Ирина удивленно посмотрела на Семена.
— Как там Надежда Илларионовна? — поспешил добавить он.
— Ничего. Клава раза два прибегала. О тебе все спрашивала. Волнуется очень.
— Для нее меня нет.
Расхрабрившись наконец, Ирина приготовила вопрос: «Муж ли он Клавы? Или это…» Произнести не успела, вошла медсестра.
Ирина повернулась к умывальнику, стала намыливать руки. Семен на бланке рецепта написал: «Хорошая! Я люблю тебя. Всю жизнь одну люблю». И вышел.

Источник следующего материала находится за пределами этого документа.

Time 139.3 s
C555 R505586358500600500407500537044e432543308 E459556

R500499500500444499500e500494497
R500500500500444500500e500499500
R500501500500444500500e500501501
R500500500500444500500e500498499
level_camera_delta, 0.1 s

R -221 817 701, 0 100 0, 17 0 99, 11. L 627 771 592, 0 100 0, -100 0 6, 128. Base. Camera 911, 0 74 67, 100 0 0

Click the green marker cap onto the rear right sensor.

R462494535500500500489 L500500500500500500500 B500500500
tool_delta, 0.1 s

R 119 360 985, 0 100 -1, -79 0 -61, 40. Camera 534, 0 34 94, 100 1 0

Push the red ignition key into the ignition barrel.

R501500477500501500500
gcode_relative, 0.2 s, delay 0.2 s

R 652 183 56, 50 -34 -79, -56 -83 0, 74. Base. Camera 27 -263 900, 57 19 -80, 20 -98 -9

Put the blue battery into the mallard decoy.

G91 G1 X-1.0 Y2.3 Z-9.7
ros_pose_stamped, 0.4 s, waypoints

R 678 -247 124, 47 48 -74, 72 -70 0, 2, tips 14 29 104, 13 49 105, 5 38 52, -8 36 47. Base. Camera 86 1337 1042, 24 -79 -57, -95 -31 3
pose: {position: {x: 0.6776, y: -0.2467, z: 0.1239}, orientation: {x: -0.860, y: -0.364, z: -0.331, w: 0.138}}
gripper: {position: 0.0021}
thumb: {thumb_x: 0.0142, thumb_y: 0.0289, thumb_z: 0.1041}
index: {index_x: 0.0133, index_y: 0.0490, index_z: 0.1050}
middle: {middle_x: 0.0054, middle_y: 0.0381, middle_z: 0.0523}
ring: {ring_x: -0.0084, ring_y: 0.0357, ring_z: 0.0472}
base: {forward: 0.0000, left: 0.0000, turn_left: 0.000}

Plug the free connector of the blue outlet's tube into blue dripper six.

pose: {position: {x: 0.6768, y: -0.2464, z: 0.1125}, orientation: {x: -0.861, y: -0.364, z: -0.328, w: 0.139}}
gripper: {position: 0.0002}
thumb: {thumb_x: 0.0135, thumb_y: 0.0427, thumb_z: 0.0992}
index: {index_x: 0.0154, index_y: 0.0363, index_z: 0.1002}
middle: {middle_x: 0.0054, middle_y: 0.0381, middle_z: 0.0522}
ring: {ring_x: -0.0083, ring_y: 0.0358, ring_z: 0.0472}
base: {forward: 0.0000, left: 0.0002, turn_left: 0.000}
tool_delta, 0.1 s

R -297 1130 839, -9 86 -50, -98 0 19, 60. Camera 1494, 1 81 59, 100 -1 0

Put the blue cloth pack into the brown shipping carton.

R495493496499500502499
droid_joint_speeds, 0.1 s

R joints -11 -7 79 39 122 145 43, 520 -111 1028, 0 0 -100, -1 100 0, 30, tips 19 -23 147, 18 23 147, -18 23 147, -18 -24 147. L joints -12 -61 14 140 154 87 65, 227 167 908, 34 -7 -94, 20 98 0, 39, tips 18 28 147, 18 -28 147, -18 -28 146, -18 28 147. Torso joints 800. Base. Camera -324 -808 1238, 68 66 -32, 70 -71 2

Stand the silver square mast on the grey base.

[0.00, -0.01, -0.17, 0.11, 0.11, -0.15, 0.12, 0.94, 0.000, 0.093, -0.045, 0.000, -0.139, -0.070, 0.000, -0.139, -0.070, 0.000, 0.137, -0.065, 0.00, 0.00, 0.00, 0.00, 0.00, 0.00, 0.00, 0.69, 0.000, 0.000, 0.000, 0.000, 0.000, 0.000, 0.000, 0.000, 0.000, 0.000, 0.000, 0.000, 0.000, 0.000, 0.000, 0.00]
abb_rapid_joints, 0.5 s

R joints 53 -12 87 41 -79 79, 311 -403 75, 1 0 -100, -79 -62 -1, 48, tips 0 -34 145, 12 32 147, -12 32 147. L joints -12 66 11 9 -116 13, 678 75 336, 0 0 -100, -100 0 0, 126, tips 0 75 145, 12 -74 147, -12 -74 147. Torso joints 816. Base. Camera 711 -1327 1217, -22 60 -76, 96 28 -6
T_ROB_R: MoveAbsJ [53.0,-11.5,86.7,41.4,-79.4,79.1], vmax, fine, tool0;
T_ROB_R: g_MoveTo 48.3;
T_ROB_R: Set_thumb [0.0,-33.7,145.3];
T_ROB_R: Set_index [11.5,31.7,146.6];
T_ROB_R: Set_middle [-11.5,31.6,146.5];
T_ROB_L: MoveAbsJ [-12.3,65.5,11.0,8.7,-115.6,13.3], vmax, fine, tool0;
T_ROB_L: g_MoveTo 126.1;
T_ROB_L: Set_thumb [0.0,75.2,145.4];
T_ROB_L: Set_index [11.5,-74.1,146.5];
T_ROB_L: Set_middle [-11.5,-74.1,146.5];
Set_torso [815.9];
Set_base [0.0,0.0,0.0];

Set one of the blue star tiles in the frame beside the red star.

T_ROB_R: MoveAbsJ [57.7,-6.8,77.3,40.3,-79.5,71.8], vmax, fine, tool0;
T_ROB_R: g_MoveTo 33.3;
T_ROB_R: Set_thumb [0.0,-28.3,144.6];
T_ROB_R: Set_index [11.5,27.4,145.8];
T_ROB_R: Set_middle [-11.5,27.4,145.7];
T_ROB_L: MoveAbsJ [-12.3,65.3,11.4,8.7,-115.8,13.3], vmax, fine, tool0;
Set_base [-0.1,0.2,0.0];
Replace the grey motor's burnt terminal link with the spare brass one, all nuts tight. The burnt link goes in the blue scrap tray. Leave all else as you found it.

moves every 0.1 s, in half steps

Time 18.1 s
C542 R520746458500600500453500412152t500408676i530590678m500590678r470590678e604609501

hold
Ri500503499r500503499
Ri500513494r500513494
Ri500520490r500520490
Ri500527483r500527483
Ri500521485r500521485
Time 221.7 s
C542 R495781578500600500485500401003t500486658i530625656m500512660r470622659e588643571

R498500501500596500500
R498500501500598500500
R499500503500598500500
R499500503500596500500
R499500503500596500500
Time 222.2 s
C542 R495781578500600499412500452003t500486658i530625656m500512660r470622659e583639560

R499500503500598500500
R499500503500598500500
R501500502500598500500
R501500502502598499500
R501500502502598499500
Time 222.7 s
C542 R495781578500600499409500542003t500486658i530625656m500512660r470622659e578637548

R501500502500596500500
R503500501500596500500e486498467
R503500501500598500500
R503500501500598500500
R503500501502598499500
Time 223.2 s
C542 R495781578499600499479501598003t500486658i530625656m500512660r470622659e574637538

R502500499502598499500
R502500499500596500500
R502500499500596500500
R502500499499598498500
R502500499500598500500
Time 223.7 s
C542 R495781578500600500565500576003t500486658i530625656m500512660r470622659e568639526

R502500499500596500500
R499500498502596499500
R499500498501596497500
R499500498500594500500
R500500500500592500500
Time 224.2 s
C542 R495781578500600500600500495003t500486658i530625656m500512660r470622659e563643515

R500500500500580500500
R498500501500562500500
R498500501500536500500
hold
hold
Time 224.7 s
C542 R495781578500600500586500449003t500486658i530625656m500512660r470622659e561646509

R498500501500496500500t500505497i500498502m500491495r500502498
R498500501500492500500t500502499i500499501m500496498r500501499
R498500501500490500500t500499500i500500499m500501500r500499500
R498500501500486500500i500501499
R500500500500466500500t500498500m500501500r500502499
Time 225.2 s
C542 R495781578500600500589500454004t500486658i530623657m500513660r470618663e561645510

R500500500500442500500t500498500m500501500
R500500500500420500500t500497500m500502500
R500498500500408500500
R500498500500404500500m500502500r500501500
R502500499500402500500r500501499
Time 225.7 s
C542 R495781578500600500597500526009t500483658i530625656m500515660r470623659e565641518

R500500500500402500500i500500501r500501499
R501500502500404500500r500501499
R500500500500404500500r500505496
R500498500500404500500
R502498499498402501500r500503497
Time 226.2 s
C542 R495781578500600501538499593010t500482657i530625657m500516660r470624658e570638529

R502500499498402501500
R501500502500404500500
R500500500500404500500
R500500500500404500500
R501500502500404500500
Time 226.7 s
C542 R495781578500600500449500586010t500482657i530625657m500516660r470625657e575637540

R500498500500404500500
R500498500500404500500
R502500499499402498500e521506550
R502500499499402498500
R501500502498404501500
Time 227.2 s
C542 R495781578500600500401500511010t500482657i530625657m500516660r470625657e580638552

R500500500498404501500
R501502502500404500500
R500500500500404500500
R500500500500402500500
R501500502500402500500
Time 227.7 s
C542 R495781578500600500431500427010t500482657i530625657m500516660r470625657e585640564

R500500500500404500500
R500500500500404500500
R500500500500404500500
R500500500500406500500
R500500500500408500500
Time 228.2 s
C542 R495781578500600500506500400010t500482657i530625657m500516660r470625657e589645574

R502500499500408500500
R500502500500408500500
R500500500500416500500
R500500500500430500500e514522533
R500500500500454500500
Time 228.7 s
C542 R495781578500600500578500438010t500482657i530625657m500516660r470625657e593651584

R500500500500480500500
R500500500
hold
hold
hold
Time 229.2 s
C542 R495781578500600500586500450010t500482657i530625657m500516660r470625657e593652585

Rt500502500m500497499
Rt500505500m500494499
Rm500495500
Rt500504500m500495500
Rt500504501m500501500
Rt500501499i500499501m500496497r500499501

Вымыв руки, Ирина автоматически спросила:
— Много больных?
Медсестра пододвинула ей записку:
— Тот оставил.
Ирина смутилась, почувствовала, как краснеет…
Осматривала ли больного, выписывала ли рецепт, что бы ни делала, перед ней во весь рост стоял Семен — худой и бледный. «Дура я, набитая дура! — укоряла себя. — И что наделала! Бежать за ним?.. Нельзя». Сердце сжималось от стыда и раскаяния. Одно утешение — записка. Тайком раз десять прочитала ее.
В КОНОКРАДСКОЙ БАЛКЕ
После разговора с Максимом Максимовичем Метелин сразу взялся за подготовку боевой операции.
Местом его встреч с членами подпольного комитета комсомола служила заброшенная баня, сложенная из белого ракушечника на берегу речки Чернушки. Прежде в этом районе размещалась небольшая деревушка, носившая такое же название. В годы первых пятилеток Приазовск, разрастаясь, подступил к деревушке, затем вовсе поглотил ее. На месте деревянных хат воздвигли многоэтажные кирпичные дома, школу, магазины. От стародавнего сохранилась лишь эта полуразрушенная баня, стоявшая на откосе, заросшем кустарником.